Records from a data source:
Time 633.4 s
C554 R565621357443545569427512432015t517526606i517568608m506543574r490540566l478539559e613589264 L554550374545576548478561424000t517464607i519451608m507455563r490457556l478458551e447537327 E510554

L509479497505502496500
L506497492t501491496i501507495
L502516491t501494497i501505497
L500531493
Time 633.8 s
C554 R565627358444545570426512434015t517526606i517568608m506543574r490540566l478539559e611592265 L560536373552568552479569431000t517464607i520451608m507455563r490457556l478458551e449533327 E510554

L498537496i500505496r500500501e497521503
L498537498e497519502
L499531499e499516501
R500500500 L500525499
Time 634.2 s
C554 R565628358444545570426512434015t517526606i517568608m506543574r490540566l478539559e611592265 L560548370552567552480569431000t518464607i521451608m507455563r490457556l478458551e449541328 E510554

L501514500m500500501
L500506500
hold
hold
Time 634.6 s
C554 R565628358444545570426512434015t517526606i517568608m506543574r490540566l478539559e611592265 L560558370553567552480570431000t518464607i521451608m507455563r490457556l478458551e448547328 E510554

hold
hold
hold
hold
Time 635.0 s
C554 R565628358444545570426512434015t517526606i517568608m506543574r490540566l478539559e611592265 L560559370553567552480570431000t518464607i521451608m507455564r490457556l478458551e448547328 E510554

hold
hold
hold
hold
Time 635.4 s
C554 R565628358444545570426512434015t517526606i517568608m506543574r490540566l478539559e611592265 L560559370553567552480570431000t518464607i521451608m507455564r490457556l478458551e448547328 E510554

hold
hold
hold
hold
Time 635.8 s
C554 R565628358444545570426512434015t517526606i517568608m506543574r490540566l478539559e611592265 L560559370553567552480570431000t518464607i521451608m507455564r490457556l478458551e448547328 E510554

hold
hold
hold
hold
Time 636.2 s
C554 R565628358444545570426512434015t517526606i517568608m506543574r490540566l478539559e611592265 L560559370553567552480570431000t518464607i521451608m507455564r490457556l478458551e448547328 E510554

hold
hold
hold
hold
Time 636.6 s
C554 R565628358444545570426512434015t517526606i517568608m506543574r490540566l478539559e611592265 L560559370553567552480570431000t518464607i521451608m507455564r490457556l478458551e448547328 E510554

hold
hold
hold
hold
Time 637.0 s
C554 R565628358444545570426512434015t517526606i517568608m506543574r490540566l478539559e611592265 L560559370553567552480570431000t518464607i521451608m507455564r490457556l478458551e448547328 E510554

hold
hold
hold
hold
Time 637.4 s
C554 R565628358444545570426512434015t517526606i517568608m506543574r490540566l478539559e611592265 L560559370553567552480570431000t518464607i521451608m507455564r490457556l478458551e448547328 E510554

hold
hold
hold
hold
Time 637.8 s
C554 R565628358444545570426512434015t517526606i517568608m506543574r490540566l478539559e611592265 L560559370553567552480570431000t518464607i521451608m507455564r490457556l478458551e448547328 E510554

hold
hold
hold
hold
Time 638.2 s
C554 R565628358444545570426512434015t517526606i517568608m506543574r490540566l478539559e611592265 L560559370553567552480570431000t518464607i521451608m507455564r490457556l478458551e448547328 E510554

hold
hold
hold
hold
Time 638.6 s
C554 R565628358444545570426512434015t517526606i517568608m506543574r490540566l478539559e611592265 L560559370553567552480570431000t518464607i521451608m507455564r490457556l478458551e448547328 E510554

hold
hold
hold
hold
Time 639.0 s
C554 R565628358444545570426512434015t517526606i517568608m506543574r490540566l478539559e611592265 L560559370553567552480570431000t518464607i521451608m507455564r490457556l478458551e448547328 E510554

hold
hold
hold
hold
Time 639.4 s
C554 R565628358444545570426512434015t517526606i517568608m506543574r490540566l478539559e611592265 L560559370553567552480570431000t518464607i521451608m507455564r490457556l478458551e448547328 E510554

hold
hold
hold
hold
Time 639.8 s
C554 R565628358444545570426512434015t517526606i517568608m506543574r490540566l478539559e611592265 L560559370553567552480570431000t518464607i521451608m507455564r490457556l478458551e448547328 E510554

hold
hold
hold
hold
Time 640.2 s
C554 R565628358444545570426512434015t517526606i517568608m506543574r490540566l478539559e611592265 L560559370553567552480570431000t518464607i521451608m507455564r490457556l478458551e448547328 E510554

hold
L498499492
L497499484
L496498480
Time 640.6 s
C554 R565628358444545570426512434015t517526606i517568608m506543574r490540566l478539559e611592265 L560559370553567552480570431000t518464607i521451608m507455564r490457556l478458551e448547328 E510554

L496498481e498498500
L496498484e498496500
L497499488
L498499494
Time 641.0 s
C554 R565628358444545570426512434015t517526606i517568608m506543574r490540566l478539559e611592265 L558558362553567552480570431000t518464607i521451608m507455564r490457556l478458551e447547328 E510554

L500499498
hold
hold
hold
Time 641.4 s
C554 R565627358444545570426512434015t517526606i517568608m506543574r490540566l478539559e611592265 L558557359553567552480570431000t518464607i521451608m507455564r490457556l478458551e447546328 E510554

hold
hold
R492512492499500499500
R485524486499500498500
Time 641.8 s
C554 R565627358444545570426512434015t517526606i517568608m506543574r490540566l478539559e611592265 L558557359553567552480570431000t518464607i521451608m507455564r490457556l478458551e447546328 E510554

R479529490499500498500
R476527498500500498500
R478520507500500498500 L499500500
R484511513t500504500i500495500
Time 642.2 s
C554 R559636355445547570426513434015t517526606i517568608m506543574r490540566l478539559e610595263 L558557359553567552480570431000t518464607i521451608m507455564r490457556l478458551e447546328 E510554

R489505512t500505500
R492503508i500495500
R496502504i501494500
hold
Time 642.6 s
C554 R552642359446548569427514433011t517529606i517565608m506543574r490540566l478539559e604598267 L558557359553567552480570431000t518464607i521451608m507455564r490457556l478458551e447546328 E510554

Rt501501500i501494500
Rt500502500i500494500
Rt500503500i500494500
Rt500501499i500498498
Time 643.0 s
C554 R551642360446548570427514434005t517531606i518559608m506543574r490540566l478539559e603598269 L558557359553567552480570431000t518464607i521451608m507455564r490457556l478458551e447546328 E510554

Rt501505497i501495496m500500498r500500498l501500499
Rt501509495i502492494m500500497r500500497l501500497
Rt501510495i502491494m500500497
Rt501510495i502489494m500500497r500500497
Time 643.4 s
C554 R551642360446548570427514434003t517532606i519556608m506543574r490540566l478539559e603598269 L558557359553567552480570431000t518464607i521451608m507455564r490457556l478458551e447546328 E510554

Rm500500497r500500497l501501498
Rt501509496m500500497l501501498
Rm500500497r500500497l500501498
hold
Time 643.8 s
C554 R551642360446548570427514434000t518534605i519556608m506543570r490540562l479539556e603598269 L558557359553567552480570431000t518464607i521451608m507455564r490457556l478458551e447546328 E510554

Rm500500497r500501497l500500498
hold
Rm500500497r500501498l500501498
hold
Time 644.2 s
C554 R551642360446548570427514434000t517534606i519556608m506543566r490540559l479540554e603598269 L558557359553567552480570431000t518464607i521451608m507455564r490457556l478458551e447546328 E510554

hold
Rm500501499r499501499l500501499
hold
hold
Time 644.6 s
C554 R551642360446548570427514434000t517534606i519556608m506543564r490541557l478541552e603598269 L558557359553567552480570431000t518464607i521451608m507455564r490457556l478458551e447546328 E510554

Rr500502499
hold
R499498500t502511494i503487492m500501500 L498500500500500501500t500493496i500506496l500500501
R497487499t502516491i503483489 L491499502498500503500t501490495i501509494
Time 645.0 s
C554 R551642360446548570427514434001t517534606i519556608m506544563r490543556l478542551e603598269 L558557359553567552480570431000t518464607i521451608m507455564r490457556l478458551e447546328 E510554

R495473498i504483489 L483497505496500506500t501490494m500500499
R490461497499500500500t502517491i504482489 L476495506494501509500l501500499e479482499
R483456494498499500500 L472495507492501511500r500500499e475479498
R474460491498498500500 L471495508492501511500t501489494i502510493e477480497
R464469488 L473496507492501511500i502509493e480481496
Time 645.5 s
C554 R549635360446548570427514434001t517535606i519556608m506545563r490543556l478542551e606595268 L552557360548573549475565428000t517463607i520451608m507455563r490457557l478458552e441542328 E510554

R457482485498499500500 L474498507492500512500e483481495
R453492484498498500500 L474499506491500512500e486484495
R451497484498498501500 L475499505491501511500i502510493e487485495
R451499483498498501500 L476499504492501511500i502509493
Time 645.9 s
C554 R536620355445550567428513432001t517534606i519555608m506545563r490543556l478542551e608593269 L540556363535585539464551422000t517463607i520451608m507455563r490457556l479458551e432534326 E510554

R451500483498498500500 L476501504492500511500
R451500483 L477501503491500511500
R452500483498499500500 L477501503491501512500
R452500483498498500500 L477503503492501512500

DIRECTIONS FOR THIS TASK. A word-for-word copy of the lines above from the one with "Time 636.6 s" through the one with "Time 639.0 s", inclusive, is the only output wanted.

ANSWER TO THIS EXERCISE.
Time 636.6 s
C554 R565628358444545570426512434015t517526606i517568608m506543574r490540566l478539559e611592265 L560559370553567552480570431000t518464607i521451608m507455564r490457556l478458551e448547328 E510554

hold
hold
hold
hold
Time 637.0 s
C554 R565628358444545570426512434015t517526606i517568608m506543574r490540566l478539559e611592265 L560559370553567552480570431000t518464607i521451608m507455564r490457556l478458551e448547328 E510554

hold
hold
hold
hold
Time 637.4 s
C554 R565628358444545570426512434015t517526606i517568608m506543574r490540566l478539559e611592265 L560559370553567552480570431000t518464607i521451608m507455564r490457556l478458551e448547328 E510554

hold
hold
hold
hold
Time 637.8 s
C554 R565628358444545570426512434015t517526606i517568608m506543574r490540566l478539559e611592265 L560559370553567552480570431000t518464607i521451608m507455564r490457556l478458551e448547328 E510554

hold
hold
hold
hold
Time 638.2 s
C554 R565628358444545570426512434015t517526606i517568608m506543574r490540566l478539559e611592265 L560559370553567552480570431000t518464607i521451608m507455564r490457556l478458551e448547328 E510554

hold
hold
hold
hold
Time 638.6 s
C554 R565628358444545570426512434015t517526606i517568608m506543574r490540566l478539559e611592265 L560559370553567552480570431000t518464607i521451608m507455564r490457556l478458551e448547328 E510554

hold
hold
hold
hold
Time 639.0 s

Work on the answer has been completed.